Hot off the digital anvil, an iOS app for blind and low-vision people to collect videos for the ORBIT dataset project. The client for the ORBIT Data server. Written in Swift, using UIKit, UIAccessibility, AVFoundation, GRDB, and Ink.
On first-run, the user gives research project consent. This is a two-page modal screen, first with the ethics committee approved participant information, then the consent form. The participant information page has a share button ①, which will produce a HTML file. This provides an appropriate and accessible equivalent to providing a physical copy of a participant info hand-out.
On providing consent, the server creates the participant record and supplies credentials that the app will then use to further access the API endpoints. The app does not have any record of the personally identifiable information given as part of consent, or which participant ID it represents, it only has the set of credentials.
This two-screen, step-through, first-run is simpler than my UX pitch. That had the idea of being able to test the app before consent, in order to ’show not tell’. I was in a ‘selling it’ mindset, whereas our participants would already have been recruited to some degree, so the onus was on getting them collecting data as quickly as possible, with the UX quality to keep them there.
Things list screen
The app follows the Master-Detail pattern.
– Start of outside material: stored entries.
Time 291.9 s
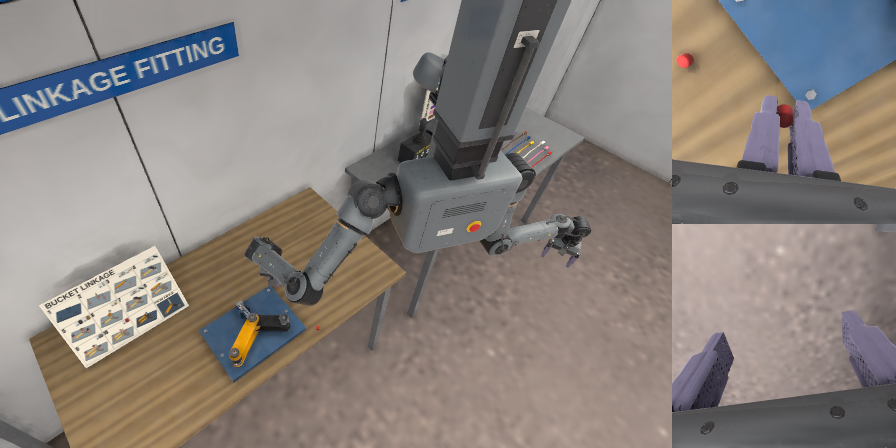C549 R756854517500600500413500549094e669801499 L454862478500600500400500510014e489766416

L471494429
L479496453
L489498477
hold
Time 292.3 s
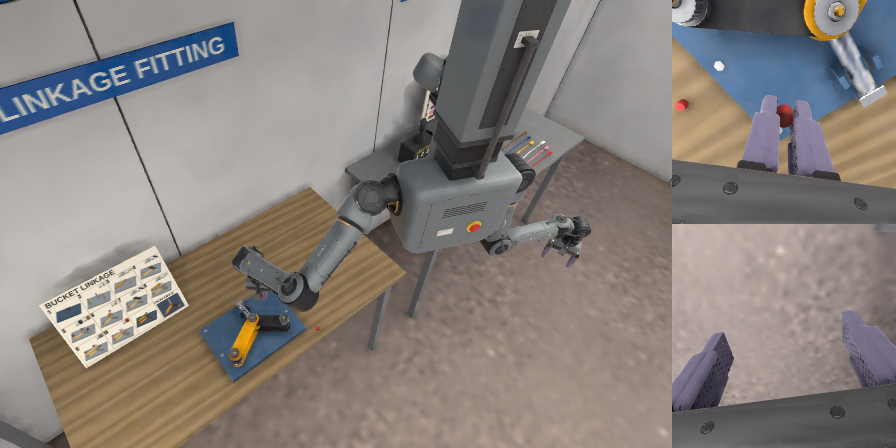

The Master screen lists all the
Things the user has added. A
thing is something that is important to the user, that they would like a future AI to be able to recognise.
Things are created with a user-supplied label ③.
Plus an app/project information modal screen, accessed via ②.
A glaring ommission from my UX pitch, fixed here in ④, is tallies for video counts.
Thing record and review screen
This is the detail screen, of the
thing-centric Master-Detail pattern. The aim of the app is to capture imagery of a thing, following a certain filming procedure. Visually, this screen presents a carousel of videos organised into the different categories of procedure. For each category, there are the videos already taken, plus a live-camera view as the last entry to add a new video. Information and options relating to the video selected in the carousel appear below, with a camera control overlay when appropriate.
The big change since my UX pitch is losing the fixed slot paradigm. There was a desire not to ‘bake in’ the data collection procedure, so many of the conceptual or UX simplifications have been lost in favour of open-ended collection.
The voiceover experience has a different structure. Here, the user first selects the procedure category Ⓐ, within which they can add a new video to that category Ⓑ or review existing videos for that category Ⓒ.
Plus a filming instructions screen, accessed via ⑤.
For voiceover, the touch targets of the UI elements were often inadequate. The clearest example of this is the close button of the first-run / app info / help screen. Swiping left and right through the long-form text to get to this control was impractical. Plus the button was hard to find, partly because it’s small and top-right, and partly of being swamped by this content. So the accessible experience was re-jigged to have this close control be a strip along the right-hand-side edge. Another clear example is the camera’s start/stop button accessible touch target extends to the screen edges ⑦. This means that most screens actually have an entirely bespoke accessiblity layer.
More gratuitously, the slick UX centered around the carousel took some coding. The pager does a lot more work, being split into filming procedures with the ‘add new’ tailing element for each procedure section ⑥; it got super-positive feedback from testers used to the first iteration with just a plain pager and selection of filming type for every recording. The carousel itself features multiple camera viewfinders, which meant a lower-level approach than
AVCaptureVideoPreviewLayer was required.
“because one sometimes enjoys a sharp tool” ↩︎